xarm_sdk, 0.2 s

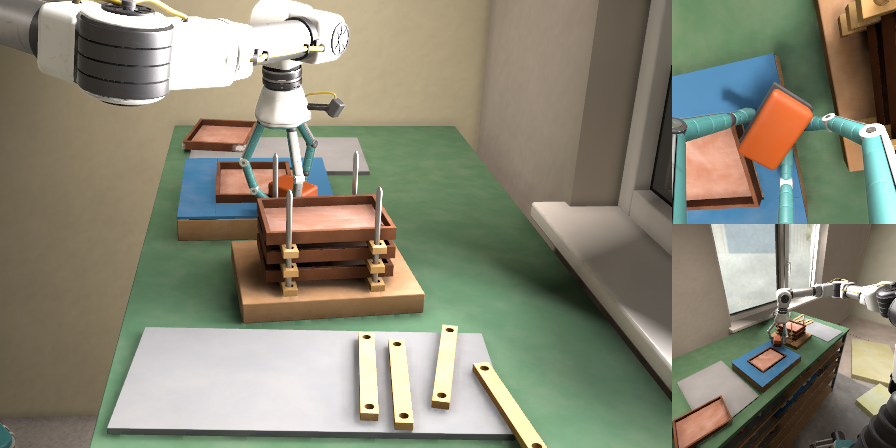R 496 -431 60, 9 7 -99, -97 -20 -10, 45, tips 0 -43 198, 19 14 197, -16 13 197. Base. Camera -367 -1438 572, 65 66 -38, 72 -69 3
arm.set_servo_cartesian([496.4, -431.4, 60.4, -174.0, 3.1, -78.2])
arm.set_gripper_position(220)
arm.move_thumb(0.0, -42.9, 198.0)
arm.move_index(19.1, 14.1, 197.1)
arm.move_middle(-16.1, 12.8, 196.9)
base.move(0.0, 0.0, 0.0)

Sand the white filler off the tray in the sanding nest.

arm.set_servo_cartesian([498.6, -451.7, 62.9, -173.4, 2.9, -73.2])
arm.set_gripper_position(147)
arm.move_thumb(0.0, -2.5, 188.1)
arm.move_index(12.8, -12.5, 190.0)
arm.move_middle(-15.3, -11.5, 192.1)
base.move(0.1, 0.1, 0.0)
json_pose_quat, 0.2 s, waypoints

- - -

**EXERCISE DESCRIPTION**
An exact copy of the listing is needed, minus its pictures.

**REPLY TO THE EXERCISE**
xarm_sdk, 0.2 s

R 496 -431 60, 9 7 -99, -97 -20 -10, 45, tips 0 -43 198, 19 14 197, -16 13 197. Base. Camera -367 -1438 572, 65 66 -38, 72 -69 3
arm.set_servo_cartesian([496.4, -431.4, 60.4, -174.0, 3.1, -78.2])
arm.set_gripper_position(220)
arm.move_thumb(0.0, -42.9, 198.0)
arm.move_index(19.1, 14.1, 197.1)
arm.move_middle(-16.1, 12.8, 196.9)
base.move(0.0, 0.0, 0.0)

Sand the white filler off the tray in the sanding nest.

arm.set_servo_cartesian([498.6, -451.7, 62.9, -173.4, 2.9, -73.2])
arm.set_gripper_position(147)
arm.move_thumb(0.0, -2.5, 188.1)
arm.move_index(12.8, -12.5, 190.0)
arm.move_middle(-15.3, -11.5, 192.1)
base.move(0.1, 0.1, 0.0)
json_pose_quat, 0.2 s, waypoints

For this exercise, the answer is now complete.